SMSF trustees in retirement have on average been drawing down significantly more than the minimum pension, even before this amount was halved as a COVID-19 financial relief measure, the latest ATO statistics have shown.
SuperGuardian education manager Tim Miller pointed out the table entitled “Distribution of SMSF members receiving benefit payments by age 2017/18”, included as part of the regulator’s “Self-managed super funds: A statistical overview 2017-18” report, reflects this aspect of trustee behaviour.
“For those people in our preservation to age 60 age bracket, where the average member balance is sitting at roughly $1 million ($1,039,315), the average benefit payment is sitting at about $46,000 ($46,355), which represents 4 per cent or just over 4 per cent,” Miller observed during a recent SuperGuardian technical webinar.
“This is actually more in line with what our minimum pension obligation is and that’s because of the underlying PAYG (pay-as-you-go) withholding tax requirements people need to contemplate at that point.
“But once we hit [age] 60, the average balance jumps up to $1.1 million ($1,100,624) and the average benefit payment jumps up to [around] $68,000 ($68, 215), so it’s sitting at around that 6.5 per cent of the member balance.
“Now we’re still talking about people who are only required to draw down 4 per cent of their benefits, so clearly, and we’re talking averages of course, people are taking over and above their minimum pension requirement.”

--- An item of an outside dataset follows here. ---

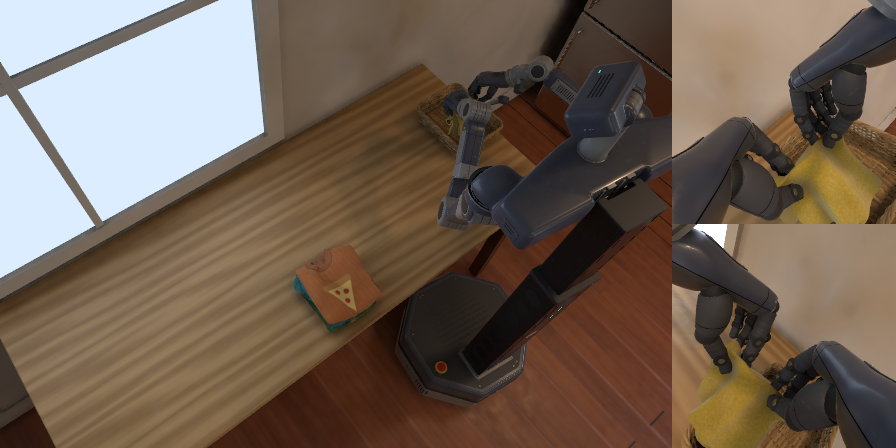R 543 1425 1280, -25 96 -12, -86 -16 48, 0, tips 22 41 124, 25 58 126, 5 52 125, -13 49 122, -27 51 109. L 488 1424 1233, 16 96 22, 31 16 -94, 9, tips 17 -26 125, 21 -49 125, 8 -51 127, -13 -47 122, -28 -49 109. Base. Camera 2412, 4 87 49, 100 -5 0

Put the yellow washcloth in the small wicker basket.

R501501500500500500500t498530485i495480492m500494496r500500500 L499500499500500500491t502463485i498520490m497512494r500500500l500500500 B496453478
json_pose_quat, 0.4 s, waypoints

According to Miller, this phenomenon indicated in the ATO data emphasises the importance for advisers to formulate the most efficient and effective strategies to facilitate the total amount SMSF clients want to draw down and especially in the coronavirus-affected pension environment.
“[This is important] particularly in a year where they are drawing down potentially what they were previously but their minimum has been halved so they’re actually accessing more money than they legislatively need to,” he said.
To this end, advisers should carefully consider implementing a strategy where drawdowns are made up of a combination of conventional pension payments and partial pension commutations, he recommended.